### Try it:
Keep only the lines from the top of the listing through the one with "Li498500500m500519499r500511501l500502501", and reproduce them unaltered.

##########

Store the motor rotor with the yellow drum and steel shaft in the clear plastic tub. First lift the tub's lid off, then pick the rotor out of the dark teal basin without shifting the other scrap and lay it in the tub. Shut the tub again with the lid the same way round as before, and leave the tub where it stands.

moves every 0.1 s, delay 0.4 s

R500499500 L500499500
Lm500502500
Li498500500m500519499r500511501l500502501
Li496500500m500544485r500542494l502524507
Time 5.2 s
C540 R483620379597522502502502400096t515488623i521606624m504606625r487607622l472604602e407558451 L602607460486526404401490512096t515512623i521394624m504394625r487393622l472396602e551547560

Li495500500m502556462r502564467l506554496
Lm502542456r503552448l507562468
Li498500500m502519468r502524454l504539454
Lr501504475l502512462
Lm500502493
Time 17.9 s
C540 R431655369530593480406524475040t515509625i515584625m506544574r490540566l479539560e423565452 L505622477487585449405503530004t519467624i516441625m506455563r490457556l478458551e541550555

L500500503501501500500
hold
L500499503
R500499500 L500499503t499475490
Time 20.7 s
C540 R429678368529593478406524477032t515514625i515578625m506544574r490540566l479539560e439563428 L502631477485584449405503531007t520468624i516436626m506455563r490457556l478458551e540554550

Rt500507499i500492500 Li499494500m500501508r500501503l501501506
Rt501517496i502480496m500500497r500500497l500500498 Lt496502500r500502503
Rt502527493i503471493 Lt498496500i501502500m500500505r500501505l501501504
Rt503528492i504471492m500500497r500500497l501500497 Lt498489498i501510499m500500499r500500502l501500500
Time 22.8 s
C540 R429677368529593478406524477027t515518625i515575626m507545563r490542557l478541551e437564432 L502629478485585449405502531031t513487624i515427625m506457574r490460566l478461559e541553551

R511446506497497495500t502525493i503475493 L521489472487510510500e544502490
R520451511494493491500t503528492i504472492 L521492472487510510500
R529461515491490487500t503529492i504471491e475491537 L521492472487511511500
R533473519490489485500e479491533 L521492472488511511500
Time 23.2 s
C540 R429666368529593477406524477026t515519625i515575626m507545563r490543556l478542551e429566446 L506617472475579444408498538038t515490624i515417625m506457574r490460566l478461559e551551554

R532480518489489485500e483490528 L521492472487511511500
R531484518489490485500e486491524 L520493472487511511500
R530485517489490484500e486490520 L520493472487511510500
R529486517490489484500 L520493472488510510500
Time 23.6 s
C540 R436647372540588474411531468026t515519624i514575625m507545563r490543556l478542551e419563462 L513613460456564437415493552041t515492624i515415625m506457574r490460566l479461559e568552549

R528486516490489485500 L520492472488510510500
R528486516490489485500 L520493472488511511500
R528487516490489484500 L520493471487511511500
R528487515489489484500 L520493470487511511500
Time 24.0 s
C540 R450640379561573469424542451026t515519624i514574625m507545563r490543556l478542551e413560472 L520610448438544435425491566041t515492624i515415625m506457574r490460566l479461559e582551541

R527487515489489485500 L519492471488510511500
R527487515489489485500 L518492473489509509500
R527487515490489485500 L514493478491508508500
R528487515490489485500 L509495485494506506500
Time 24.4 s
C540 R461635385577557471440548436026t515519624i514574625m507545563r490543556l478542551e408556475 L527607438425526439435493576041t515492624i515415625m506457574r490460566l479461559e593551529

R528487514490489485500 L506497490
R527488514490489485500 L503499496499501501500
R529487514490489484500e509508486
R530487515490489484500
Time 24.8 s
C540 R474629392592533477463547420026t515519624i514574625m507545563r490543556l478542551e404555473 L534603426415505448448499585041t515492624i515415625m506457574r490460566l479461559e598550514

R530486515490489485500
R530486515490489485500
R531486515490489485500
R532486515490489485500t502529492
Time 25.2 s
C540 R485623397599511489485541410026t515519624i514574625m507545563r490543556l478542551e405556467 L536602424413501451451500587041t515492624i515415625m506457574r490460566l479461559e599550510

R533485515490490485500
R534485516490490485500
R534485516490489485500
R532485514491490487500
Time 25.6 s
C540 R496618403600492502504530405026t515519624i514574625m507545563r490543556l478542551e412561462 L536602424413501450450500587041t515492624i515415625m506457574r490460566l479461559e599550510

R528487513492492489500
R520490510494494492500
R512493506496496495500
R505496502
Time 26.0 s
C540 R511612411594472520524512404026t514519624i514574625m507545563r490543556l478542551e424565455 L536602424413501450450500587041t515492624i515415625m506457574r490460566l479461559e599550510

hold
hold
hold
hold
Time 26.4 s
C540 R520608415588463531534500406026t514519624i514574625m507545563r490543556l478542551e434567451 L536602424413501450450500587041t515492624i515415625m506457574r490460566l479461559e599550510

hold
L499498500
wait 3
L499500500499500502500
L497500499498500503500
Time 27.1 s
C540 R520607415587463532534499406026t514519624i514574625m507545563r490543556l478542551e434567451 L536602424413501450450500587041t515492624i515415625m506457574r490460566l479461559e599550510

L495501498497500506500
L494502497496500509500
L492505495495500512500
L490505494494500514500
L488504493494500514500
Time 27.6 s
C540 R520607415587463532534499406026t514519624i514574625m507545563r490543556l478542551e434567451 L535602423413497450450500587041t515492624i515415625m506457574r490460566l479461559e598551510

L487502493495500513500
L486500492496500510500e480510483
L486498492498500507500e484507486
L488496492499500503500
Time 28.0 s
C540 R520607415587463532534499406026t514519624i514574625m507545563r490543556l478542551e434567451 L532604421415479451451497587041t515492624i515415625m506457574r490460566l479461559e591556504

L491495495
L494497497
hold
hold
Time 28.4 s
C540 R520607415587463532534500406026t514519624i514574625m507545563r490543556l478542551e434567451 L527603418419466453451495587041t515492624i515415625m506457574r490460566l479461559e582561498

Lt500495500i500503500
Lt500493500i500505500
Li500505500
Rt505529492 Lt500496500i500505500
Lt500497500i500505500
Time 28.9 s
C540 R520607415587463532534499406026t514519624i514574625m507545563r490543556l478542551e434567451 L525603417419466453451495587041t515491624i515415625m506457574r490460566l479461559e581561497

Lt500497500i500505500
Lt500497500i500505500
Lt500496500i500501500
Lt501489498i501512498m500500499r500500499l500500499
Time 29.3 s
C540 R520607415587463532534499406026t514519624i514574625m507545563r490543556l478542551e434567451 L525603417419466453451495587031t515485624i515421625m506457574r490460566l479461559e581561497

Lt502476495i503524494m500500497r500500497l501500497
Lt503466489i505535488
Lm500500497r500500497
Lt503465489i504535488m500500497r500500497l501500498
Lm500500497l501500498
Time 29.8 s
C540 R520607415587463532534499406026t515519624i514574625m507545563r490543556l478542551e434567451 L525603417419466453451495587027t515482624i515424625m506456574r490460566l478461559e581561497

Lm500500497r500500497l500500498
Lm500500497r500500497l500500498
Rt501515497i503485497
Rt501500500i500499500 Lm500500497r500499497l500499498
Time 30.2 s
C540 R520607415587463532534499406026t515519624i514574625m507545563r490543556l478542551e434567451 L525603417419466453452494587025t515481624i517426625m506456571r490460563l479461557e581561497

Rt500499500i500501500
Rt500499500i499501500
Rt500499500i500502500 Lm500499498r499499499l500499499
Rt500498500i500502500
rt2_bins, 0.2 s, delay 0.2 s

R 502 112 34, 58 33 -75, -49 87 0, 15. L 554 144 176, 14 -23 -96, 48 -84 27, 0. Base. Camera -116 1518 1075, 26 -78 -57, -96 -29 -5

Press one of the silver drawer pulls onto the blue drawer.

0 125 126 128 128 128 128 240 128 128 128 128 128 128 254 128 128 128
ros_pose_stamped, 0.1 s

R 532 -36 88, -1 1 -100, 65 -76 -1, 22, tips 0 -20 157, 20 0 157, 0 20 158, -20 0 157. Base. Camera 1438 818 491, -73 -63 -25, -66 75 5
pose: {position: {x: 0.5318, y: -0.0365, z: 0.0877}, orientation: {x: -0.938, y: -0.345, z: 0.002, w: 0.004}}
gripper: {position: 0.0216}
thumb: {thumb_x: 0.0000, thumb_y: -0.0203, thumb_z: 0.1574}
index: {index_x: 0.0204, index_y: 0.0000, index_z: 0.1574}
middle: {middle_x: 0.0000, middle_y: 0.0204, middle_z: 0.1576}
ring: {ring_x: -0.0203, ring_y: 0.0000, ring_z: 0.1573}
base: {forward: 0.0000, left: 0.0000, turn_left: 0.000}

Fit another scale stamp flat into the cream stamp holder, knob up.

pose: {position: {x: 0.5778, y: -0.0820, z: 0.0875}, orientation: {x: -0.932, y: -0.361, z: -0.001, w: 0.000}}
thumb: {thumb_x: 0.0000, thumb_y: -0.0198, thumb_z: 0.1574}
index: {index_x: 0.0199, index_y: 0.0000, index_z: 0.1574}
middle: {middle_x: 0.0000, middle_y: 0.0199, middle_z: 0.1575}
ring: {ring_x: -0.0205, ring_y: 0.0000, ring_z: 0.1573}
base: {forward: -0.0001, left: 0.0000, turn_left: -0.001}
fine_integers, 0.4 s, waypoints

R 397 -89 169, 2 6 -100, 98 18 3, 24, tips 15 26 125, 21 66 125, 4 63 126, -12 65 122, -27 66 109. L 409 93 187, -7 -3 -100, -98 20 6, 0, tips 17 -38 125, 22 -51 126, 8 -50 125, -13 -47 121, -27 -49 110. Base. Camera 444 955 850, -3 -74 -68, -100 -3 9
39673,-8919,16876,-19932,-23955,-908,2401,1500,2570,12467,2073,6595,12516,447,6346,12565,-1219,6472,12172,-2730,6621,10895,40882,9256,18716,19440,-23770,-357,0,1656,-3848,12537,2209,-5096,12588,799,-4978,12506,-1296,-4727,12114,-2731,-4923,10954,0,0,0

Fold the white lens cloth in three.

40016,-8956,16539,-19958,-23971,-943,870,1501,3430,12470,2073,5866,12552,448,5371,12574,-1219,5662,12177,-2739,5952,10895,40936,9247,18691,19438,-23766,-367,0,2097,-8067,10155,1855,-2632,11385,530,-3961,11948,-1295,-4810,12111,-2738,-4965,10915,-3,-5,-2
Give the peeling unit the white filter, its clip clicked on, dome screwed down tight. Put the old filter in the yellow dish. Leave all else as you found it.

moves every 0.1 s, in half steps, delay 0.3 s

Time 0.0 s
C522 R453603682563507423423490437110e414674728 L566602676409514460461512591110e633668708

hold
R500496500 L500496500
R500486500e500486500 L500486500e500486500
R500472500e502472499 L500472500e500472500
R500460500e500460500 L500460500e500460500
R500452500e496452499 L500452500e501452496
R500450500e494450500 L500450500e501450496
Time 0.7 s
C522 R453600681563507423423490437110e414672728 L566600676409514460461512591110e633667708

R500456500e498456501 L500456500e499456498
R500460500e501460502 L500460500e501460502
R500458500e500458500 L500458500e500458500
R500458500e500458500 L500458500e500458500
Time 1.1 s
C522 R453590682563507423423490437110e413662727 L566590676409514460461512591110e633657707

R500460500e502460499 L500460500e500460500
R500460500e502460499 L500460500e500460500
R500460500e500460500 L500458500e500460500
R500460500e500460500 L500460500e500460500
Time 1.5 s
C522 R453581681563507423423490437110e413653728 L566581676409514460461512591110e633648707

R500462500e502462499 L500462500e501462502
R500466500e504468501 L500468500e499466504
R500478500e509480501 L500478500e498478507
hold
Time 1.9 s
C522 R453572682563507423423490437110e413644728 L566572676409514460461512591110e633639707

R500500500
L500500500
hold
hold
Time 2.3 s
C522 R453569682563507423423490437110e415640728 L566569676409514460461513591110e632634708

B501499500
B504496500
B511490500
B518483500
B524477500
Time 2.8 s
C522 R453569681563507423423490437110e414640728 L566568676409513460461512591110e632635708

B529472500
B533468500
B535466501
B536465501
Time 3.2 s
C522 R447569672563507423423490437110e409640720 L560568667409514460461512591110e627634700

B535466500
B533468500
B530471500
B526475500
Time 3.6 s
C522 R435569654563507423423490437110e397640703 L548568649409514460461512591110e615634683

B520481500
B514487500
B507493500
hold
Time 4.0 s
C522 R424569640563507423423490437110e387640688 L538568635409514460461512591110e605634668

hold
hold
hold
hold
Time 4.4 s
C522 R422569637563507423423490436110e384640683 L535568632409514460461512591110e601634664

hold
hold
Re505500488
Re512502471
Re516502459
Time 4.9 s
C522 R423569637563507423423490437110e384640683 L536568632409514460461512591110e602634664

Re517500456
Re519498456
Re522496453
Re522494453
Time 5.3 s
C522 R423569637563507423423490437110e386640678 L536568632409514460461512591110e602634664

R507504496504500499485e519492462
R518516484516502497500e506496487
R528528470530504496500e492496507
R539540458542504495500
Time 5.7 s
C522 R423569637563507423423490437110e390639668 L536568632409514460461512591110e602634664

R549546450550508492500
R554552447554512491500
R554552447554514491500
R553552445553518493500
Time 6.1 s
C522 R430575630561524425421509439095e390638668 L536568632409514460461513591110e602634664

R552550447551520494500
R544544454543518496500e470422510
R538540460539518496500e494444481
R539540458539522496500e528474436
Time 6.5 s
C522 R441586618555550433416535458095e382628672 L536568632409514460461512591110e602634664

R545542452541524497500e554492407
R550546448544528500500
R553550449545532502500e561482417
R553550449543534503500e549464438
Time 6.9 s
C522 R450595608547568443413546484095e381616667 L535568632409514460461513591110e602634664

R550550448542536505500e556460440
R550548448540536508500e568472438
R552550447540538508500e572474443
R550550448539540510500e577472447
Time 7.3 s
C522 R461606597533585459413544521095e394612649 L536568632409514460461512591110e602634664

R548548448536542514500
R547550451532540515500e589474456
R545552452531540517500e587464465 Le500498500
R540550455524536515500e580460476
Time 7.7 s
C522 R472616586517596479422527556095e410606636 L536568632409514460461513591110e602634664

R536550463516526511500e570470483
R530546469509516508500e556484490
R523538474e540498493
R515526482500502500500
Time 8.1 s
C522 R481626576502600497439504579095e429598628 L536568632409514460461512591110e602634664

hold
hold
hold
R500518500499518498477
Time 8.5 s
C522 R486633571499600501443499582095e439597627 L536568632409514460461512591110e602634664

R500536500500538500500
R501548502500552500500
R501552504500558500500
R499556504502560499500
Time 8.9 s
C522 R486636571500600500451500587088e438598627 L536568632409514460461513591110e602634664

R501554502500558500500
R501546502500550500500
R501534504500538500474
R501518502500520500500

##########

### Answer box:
Store the motor rotor with the yellow drum and steel shaft in the clear plastic tub. First lift the tub's lid off, then pick the rotor out of the dark teal basin without shifting the other scrap and lay it in the tub. Shut the tub again with the lid the same way round as before, and leave the tub where it stands.

moves every 0.1 s, delay 0.4 s

R500499500 L500499500
Lm500502500
Li498500500m500519499r500511501l500502501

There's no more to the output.